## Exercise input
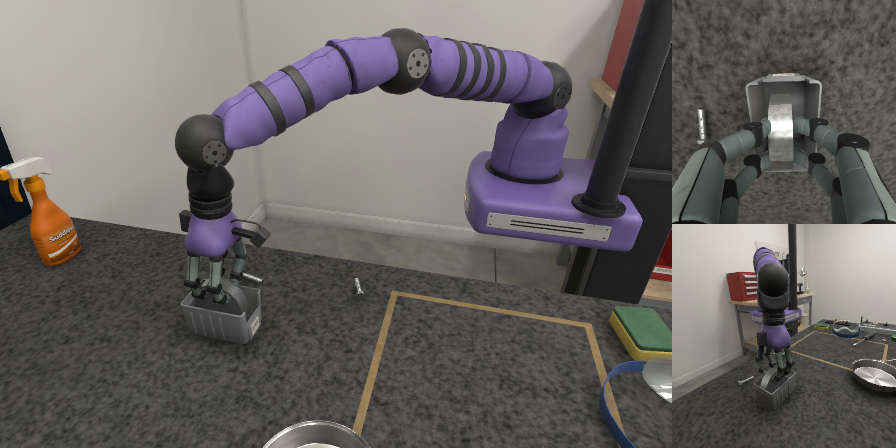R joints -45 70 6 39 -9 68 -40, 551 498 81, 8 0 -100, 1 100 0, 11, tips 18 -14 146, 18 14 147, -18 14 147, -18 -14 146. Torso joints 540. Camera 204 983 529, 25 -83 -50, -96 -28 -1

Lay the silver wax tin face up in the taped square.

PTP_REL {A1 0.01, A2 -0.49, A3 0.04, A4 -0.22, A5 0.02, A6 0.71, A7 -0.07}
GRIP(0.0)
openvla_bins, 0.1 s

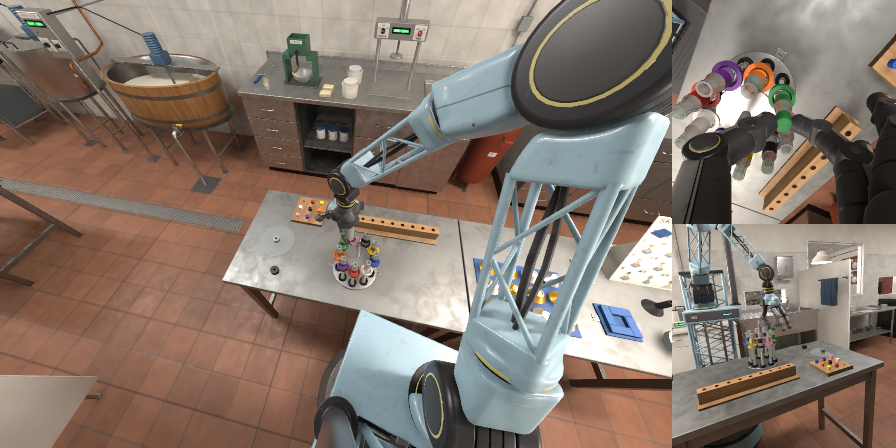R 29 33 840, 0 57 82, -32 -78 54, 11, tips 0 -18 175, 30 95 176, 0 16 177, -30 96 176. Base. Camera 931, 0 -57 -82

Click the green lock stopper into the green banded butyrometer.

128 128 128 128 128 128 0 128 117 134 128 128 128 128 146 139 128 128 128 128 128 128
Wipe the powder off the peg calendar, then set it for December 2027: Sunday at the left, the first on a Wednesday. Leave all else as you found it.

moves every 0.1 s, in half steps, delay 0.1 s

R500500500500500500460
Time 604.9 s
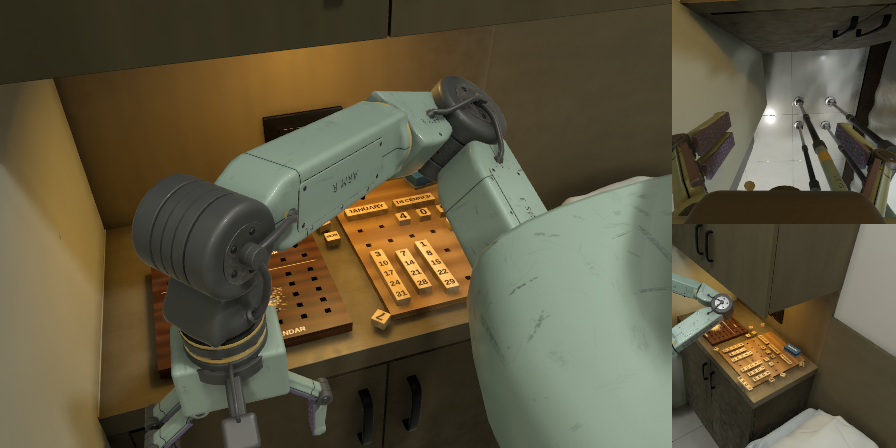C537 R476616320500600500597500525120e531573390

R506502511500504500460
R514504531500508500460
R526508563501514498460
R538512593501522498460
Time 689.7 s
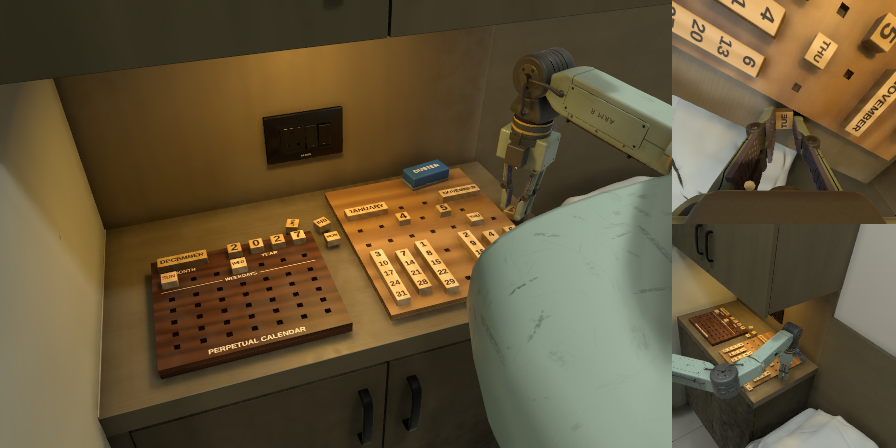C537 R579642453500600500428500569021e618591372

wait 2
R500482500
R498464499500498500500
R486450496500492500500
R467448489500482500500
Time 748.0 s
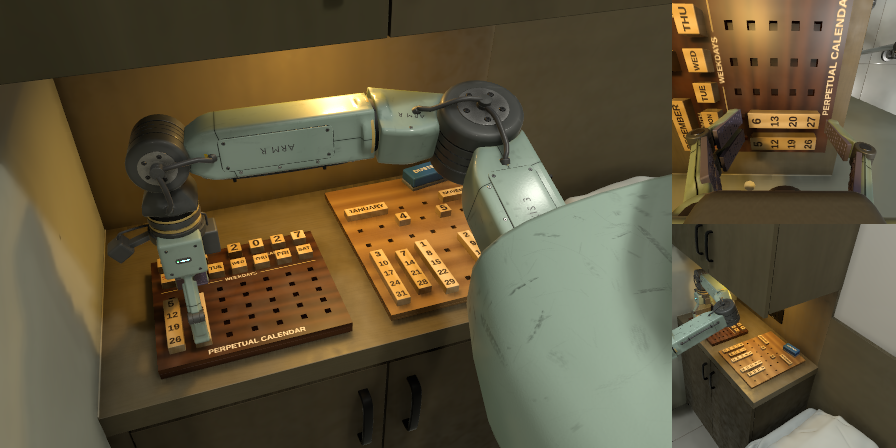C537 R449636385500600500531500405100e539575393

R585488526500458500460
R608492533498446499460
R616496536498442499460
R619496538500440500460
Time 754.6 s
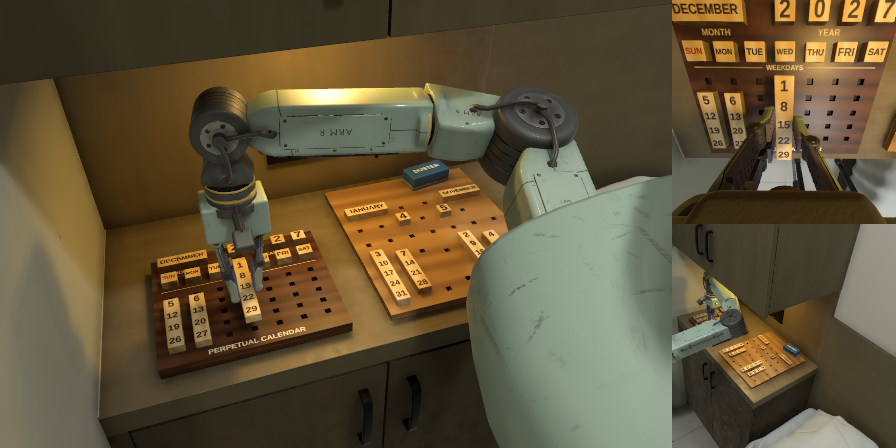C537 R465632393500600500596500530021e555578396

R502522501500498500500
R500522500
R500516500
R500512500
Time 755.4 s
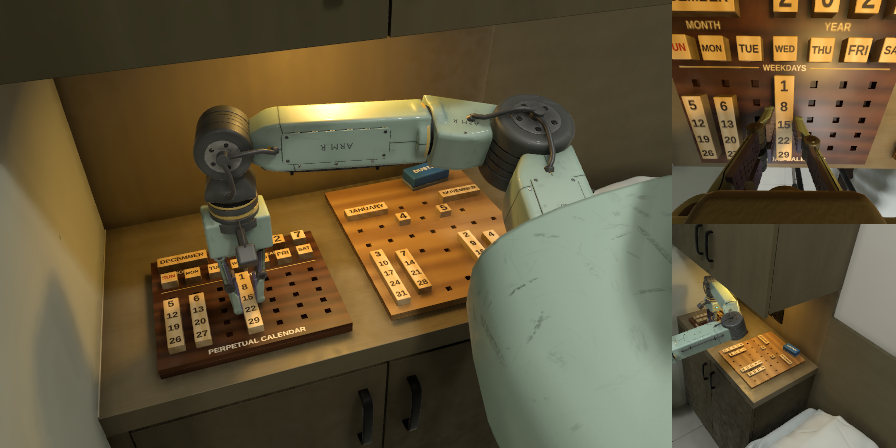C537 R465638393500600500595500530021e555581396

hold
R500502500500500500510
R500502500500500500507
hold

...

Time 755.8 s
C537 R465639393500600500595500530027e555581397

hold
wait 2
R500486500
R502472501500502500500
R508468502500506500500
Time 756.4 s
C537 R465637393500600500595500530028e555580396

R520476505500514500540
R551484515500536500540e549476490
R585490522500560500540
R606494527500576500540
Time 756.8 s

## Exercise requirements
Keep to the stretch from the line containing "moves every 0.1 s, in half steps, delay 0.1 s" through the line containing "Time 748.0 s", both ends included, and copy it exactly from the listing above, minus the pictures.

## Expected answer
moves every 0.1 s, in half steps, delay 0.1 s

R500500500500500500460
Time 604.9 s
C537 R476616320500600500597500525120e531573390

R506502511500504500460
R514504531500508500460
R526508563501514498460
R538512593501522498460
Time 689.7 s
C537 R579642453500600500428500569021e618591372

wait 2
R500482500
R498464499500498500500
R486450496500492500500
R467448489500482500500
Time 748.0 s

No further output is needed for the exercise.